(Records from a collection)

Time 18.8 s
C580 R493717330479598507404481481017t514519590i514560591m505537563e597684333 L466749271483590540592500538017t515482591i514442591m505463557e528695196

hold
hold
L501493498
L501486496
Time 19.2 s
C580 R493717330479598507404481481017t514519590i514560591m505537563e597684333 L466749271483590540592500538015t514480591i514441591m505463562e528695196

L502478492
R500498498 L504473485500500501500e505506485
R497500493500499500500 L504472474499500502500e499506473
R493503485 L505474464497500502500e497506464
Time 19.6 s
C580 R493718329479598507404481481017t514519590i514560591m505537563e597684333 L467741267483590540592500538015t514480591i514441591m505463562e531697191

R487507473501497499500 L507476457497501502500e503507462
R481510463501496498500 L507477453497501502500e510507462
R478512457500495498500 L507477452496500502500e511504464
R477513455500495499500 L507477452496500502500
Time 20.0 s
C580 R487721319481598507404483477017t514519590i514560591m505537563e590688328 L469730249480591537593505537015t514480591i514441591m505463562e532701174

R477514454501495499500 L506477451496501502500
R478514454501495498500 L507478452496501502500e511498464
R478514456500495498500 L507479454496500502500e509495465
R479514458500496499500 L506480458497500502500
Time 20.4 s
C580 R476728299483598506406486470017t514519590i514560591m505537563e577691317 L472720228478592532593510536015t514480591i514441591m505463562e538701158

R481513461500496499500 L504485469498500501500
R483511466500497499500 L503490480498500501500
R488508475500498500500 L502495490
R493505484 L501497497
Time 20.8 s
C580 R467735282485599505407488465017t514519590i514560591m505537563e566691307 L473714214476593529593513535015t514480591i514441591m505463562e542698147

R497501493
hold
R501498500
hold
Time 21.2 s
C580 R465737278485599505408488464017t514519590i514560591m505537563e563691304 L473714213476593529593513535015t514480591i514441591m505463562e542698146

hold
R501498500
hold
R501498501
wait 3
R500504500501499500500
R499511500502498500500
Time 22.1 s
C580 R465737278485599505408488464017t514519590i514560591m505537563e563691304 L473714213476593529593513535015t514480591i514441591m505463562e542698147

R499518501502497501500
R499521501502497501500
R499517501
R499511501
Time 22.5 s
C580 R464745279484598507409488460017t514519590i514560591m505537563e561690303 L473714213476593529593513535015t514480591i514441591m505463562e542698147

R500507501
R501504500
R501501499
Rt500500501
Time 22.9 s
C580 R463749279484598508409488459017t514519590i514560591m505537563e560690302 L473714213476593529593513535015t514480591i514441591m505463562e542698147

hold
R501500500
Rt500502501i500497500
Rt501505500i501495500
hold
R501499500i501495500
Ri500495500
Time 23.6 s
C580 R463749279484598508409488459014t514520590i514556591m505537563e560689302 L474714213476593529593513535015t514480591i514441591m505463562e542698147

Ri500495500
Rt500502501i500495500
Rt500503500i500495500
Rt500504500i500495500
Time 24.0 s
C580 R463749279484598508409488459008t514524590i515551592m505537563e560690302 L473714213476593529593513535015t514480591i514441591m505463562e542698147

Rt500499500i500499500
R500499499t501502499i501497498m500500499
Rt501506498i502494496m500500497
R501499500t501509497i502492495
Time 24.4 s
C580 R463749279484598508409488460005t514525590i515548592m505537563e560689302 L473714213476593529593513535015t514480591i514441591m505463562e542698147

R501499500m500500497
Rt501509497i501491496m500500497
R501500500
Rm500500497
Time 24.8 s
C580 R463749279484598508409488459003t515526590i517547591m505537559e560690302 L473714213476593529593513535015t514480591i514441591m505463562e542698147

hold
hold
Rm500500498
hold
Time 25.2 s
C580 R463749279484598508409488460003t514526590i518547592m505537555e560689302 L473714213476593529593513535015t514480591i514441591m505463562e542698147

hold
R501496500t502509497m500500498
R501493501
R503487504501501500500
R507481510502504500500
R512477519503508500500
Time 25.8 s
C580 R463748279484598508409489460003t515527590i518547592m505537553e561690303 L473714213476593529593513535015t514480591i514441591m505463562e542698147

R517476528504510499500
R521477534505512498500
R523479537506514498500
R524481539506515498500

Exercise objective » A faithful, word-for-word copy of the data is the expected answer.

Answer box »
Time 18.8 s
C580 R493717330479598507404481481017t514519590i514560591m505537563e597684333 L466749271483590540592500538017t515482591i514442591m505463557e528695196

hold
hold
L501493498
L501486496
Time 19.2 s
C580 R493717330479598507404481481017t514519590i514560591m505537563e597684333 L466749271483590540592500538015t514480591i514441591m505463562e528695196

L502478492
R500498498 L504473485500500501500e505506485
R497500493500499500500 L504472474499500502500e499506473
R493503485 L505474464497500502500e497506464
Time 19.6 s
C580 R493718329479598507404481481017t514519590i514560591m505537563e597684333 L467741267483590540592500538015t514480591i514441591m505463562e531697191

R487507473501497499500 L507476457497501502500e503507462
R481510463501496498500 L507477453497501502500e510507462
R478512457500495498500 L507477452496500502500e511504464
R477513455500495499500 L507477452496500502500
Time 20.0 s
C580 R487721319481598507404483477017t514519590i514560591m505537563e590688328 L469730249480591537593505537015t514480591i514441591m505463562e532701174

R477514454501495499500 L506477451496501502500
R478514454501495498500 L507478452496501502500e511498464
R478514456500495498500 L507479454496500502500e509495465
R479514458500496499500 L506480458497500502500
Time 20.4 s
C580 R476728299483598506406486470017t514519590i514560591m505537563e577691317 L472720228478592532593510536015t514480591i514441591m505463562e538701158

R481513461500496499500 L504485469498500501500
R483511466500497499500 L503490480498500501500
R488508475500498500500 L502495490
R493505484 L501497497
Time 20.8 s
C580 R467735282485599505407488465017t514519590i514560591m505537563e566691307 L473714214476593529593513535015t514480591i514441591m505463562e542698147

R497501493
hold
R501498500
hold
Time 21.2 s
C580 R465737278485599505408488464017t514519590i514560591m505537563e563691304 L473714213476593529593513535015t514480591i514441591m505463562e542698146

hold
R501498500
hold
R501498501
wait 3
R500504500501499500500
R499511500502498500500
Time 22.1 s
C580 R465737278485599505408488464017t514519590i514560591m505537563e563691304 L473714213476593529593513535015t514480591i514441591m505463562e542698147

R499518501502497501500
R499521501502497501500
R499517501
R499511501
Time 22.5 s
C580 R464745279484598507409488460017t514519590i514560591m505537563e561690303 L473714213476593529593513535015t514480591i514441591m505463562e542698147

R500507501
R501504500
R501501499
Rt500500501
Time 22.9 s
C580 R463749279484598508409488459017t514519590i514560591m505537563e560690302 L473714213476593529593513535015t514480591i514441591m505463562e542698147

hold
R501500500
Rt500502501i500497500
Rt501505500i501495500
hold
R501499500i501495500
Ri500495500
Time 23.6 s
C580 R463749279484598508409488459014t514520590i514556591m505537563e560689302 L474714213476593529593513535015t514480591i514441591m505463562e542698147

Ri500495500
Rt500502501i500495500
Rt500503500i500495500
Rt500504500i500495500
Time 24.0 s
C580 R463749279484598508409488459008t514524590i515551592m505537563e560690302 L473714213476593529593513535015t514480591i514441591m505463562e542698147

Rt500499500i500499500
R500499499t501502499i501497498m500500499
Rt501506498i502494496m500500497
R501499500t501509497i502492495
Time 24.4 s
C580 R463749279484598508409488460005t514525590i515548592m505537563e560689302 L473714213476593529593513535015t514480591i514441591m505463562e542698147

R501499500m500500497
Rt501509497i501491496m500500497
R501500500
Rm500500497
Time 24.8 s
C580 R463749279484598508409488459003t515526590i517547591m505537559e560690302 L473714213476593529593513535015t514480591i514441591m505463562e542698147

hold
hold
Rm500500498
hold
Time 25.2 s
C580 R463749279484598508409488460003t514526590i518547592m505537555e560689302 L473714213476593529593513535015t514480591i514441591m505463562e542698147

hold
R501496500t502509497m500500498
R501493501
R503487504501501500500
R507481510502504500500
R512477519503508500500
Time 25.8 s
C580 R463748279484598508409489460003t515527590i518547592m505537553e561690303 L473714213476593529593513535015t514480591i514441591m505463562e542698147

R517476528504510499500
R521477534505512498500
R523479537506514498500
R524481539506515498500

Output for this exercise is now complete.